ÇOCUKLARI KİTAPLARDAN DA UZAK TUTUN!

Öznur Çolakoğlu Cam

SON GÜNLERDE çocuk kitaplarında tuhaf, korkunç ve akıl almaz metinlere rastlamak hiçte zor değil. Yaklaşık 9 yıl önce tam da bu konu hakkında yazımızın başlığıyla müsemma bir yazı kaleme almıştım. Çünkü o zamanlarda çocuk kitaplarında acayip metinlere ve görsellere rastlamak mümkündü. Yaklaşık 9 yıl öncede benzer korkunçlukta kitaplar vardı. Yaşadıklarımı okuyunca hak vereceksiniz.

Okulların kapanmasına sadece bir kaç hafta kala, Haziran aynın en sıcak günlerinden biri. Hem şehirden uzaklaşmak, hem de güzel bir hafta sonu geçirmek üzere ablam, yeğenim, eşim ve ben ailemin yanına, bir sayfiye bölgesine kaçıyoruz birkaç günlüğüne.

vakit güneşin en tepede olduğu ve yer yüzüne ışınlarını dik açılarla gönderdiği vakit. Yaz günlerinin bayıltan sıcaklarından müzdarip herkes evin bir odasını mesken edinmiş kendine. Babam bizim ufaklığı öğle uykusuna yatırmış ve uyumaya ikna etmiş, kendi de uyumuş onunla birlikte, annem balkonda el işi ile hemhal bende sessizce evi kolaçan ediyorum. Başka bir oda da ablamı kitap okurken buluyorum. İki sohbet etmek üzere en müsait olarak onu gözüme kestiriyorum.

"Oo entel insan bu sıcakta kitapta okurmuş.." diyerek lafa giriyorum.

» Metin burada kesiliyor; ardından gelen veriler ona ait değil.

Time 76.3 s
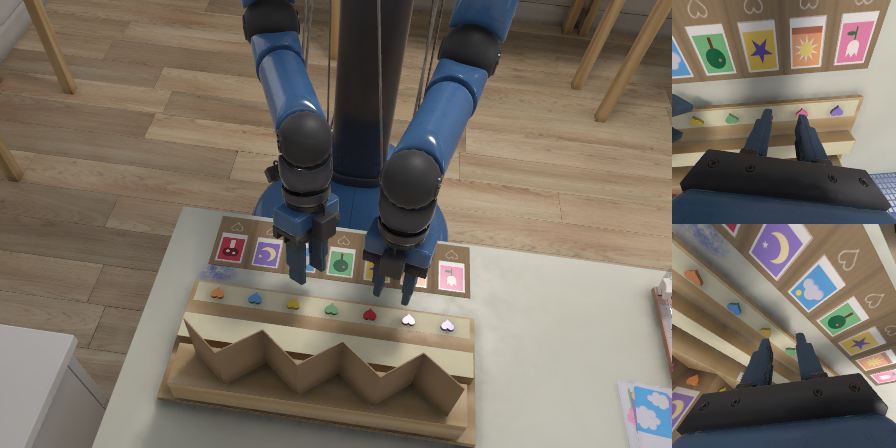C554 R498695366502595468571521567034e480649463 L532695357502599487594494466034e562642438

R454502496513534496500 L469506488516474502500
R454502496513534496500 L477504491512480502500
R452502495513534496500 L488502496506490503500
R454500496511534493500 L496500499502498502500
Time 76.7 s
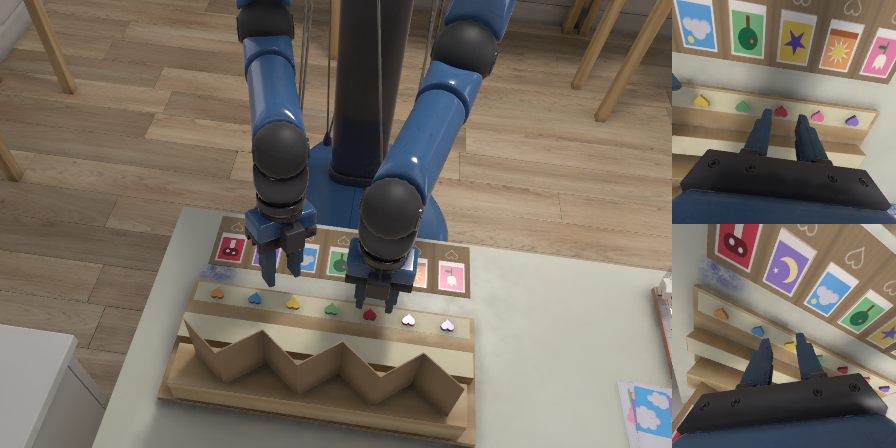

"NE o elinde okuduğun?" derken ablamın yüzündeki gergin yüz hatları neşemi kaçırmakla kalmıyor, sonradan herkesin inanmakta güçlük çekeceği dehşet bir gerçekle yüz yüze getiriyor bizi. Ablam elindeki çocuk kitabını gösteriyor, hayli gergin ve üzgün ve ekliyor..

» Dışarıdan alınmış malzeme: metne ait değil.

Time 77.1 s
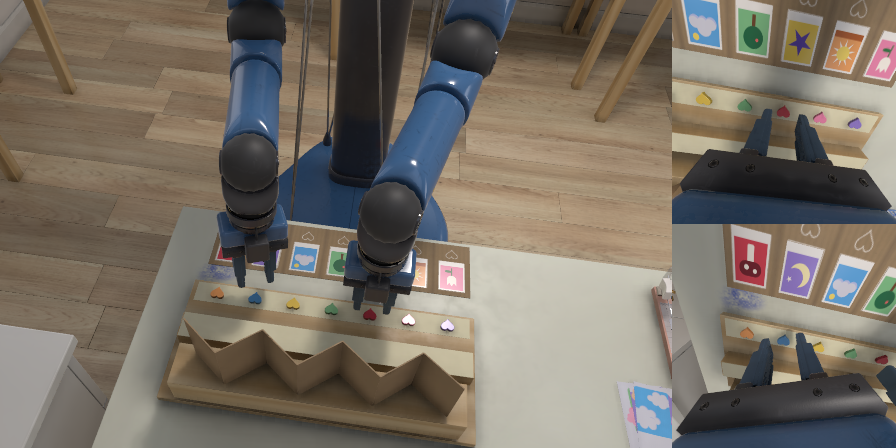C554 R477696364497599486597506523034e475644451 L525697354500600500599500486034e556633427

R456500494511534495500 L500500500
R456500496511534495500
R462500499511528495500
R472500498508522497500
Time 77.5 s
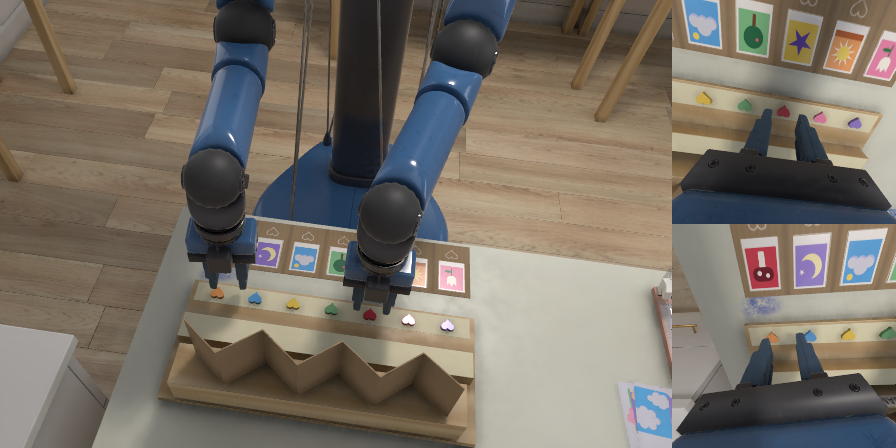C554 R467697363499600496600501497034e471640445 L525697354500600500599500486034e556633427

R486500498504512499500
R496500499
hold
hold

"Bu elimdeki kitabı, yeğenine öğretmeni sınıf kitaplığından okuması için vermiş. Okuduklarım karşısında dehşete düştüm. Bir bak istersen."

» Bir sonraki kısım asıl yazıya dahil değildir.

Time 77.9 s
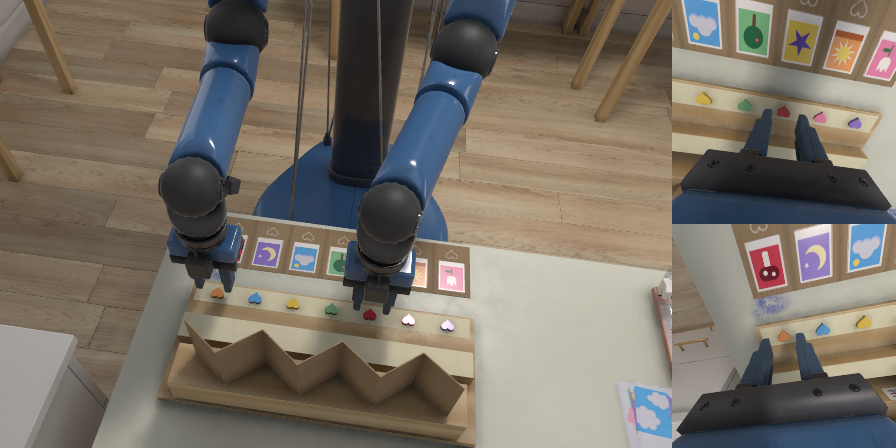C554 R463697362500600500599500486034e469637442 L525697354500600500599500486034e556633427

Kitabı alıp inceliyorum. Kapağında Dünya Çocuk Klasikleri "Anka Kuşu" yazıyor. Alttaki kutucukta özel indirimle satıldığı fiyatının 3 liradan 1,5 liraya indiği belirtiliyor. Yayınevi olarak "Kitapark" diye bir yayınevi görünüyor. Sonra ablamın okumam için ısrar ettiği sayfayı açıp başlıyorum okumaya. Noktası virgülüne kitabın 39.sayfasında aynen şu ifadeler yer alıyor.

"-Kızımın cesedini alın. ona istediğini yapmakta serbestsiniz, dedi. ama onu diriltirseniz, dileyin benden ne dilerseniz.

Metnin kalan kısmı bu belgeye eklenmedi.